かつて、この世界は破滅の一途を辿っていました。

堕ちた女神『スフィラ』と悪名高き邪神や魔人、悪魔や魔物たちが団結し、世界を崩壊させようと争いを起こしたのです。

しかし、それはある人々と、一握りの神々によって阻止されました。


争いの根源が居なくなったことで、瞬く間に争いは終結しました。

しかし、戦火の傷跡はそれは深く残ってしまいます。

それと同時に、幾柱もの神が姿を消して永久と言われた神世は終わってしまいました。

世界は人が支配をするようになったのです。


そんな世界を、裏で支えようとする組織がありました。

その名は、アーヴェ・ルゥ・シェラン。

時代の流れと共に、五つの組織に分かれたそのうちの一つが……星原。

それは、とても懐かしい話です。



///




「大変なことが起こってしまった、の……」

「え?」

ラピスさんは、どこまでも真剣な瞳で言ってきた。

出流(いづる)、お願い。野菜を買ってきて」

それは、真剣に言うことなのだろうか。


親友のアルトが星原の本部、皇の館にやってきて数日。

出流――つまりうちは大和国のこと以外なんにも知らないアルトにいろいろと教えていた。

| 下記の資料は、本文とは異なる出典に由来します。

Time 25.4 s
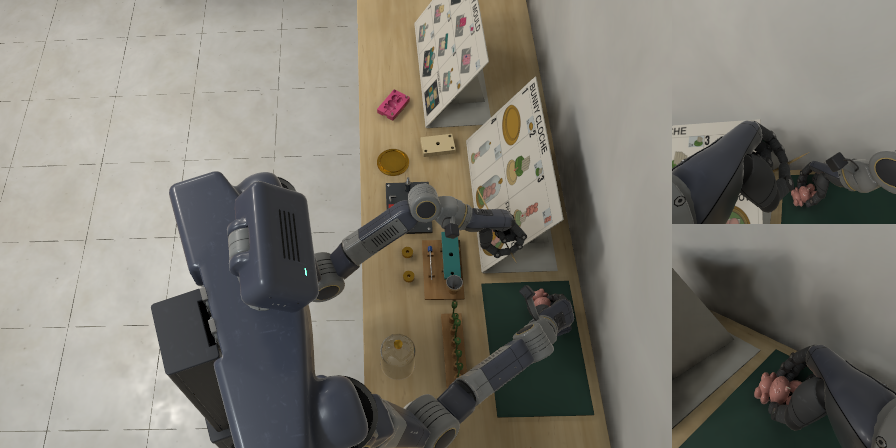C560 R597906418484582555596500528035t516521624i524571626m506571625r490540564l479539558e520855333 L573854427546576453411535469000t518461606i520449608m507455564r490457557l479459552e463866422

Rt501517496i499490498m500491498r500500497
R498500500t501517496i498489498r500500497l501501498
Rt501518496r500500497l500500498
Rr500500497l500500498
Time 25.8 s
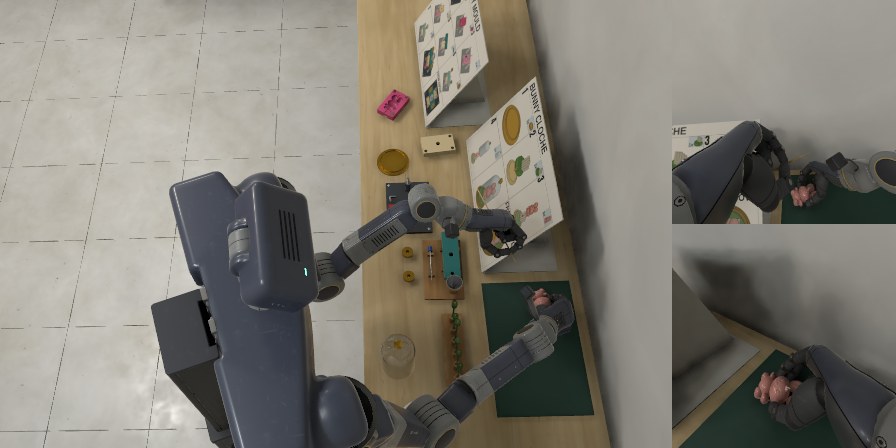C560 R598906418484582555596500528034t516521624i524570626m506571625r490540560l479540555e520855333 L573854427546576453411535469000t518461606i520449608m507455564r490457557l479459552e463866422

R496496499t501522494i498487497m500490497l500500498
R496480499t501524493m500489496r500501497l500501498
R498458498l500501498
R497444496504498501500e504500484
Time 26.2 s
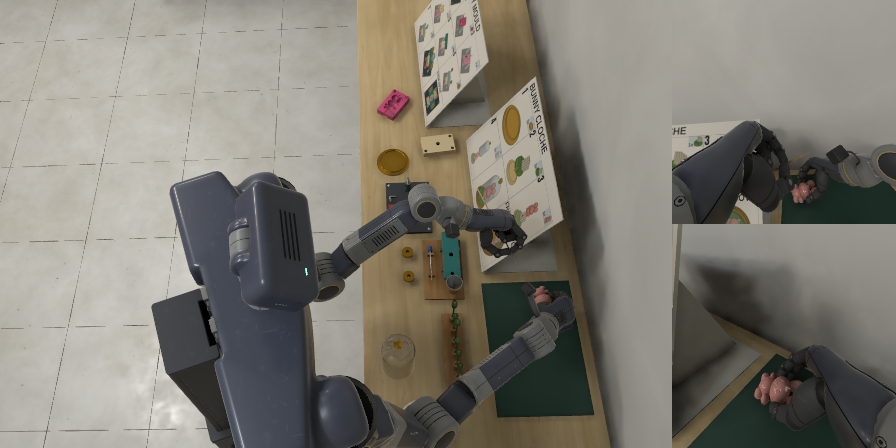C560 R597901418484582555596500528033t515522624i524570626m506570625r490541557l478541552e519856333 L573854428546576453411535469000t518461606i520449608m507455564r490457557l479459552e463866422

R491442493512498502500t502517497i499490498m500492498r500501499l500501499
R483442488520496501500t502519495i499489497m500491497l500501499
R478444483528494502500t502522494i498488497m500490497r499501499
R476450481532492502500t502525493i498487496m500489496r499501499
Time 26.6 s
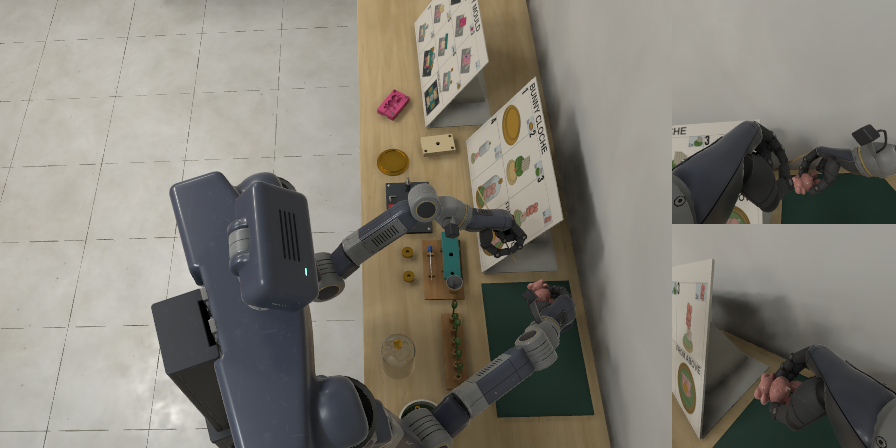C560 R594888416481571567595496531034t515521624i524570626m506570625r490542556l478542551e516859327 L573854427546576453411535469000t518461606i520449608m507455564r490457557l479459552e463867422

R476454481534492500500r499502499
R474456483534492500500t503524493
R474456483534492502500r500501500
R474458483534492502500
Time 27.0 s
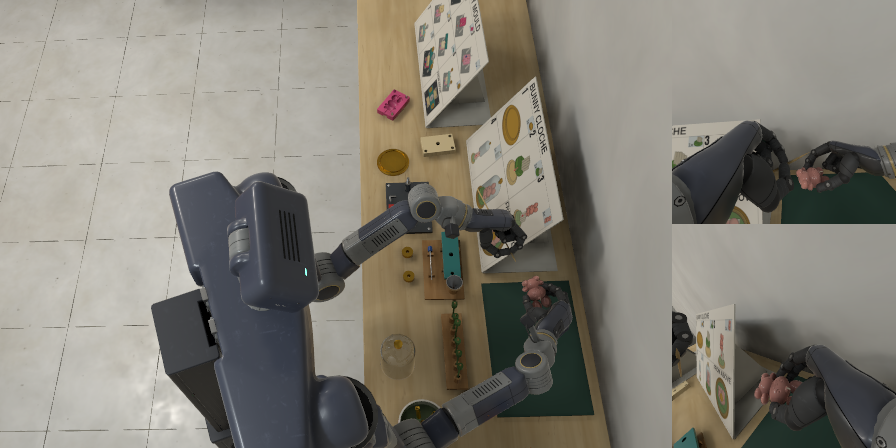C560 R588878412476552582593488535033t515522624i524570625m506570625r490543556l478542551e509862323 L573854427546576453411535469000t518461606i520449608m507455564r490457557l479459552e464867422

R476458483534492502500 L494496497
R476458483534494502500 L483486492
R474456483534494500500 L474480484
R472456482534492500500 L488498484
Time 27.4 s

そんな中、突然呼ばれて言われた一言、野菜買ってきて。

……うちは、どうすればいいんですか?

「あ、あの、なんでそんな真剣なんですか? そもそも、野菜ぐらいふつうに買ってくれば」

皇の館は、ちょっといろいろな事情があって普通の場所には存在しない。

世界から外れた場所にある。

たしか、地図にはない場所とでも覚えておけばいいと、最初のころに言われた。

最近気づいたことだけど、ここには季節とか天気とかがない。

まあ、一応夜とか昼はあるけど、花を植えると季節外れに咲きまくるし、いつも天気は快晴。なぜか時々雨とか雪が降るけど、本当に時々。うちはここにきて一年と少しだけど、一回くらいしかなかった。

それが、世界といろいろ違うって事なのかもしれない。

そんな事を考えている傍らで、ラピスはため息をつきながら言った。

「いろいろあって、料理番長がストライキを起こしたの」

「なんでっ?!」

皇の館には結構な人数に人が生活している。その人数の食事を用意するのはかなりの重労働だ。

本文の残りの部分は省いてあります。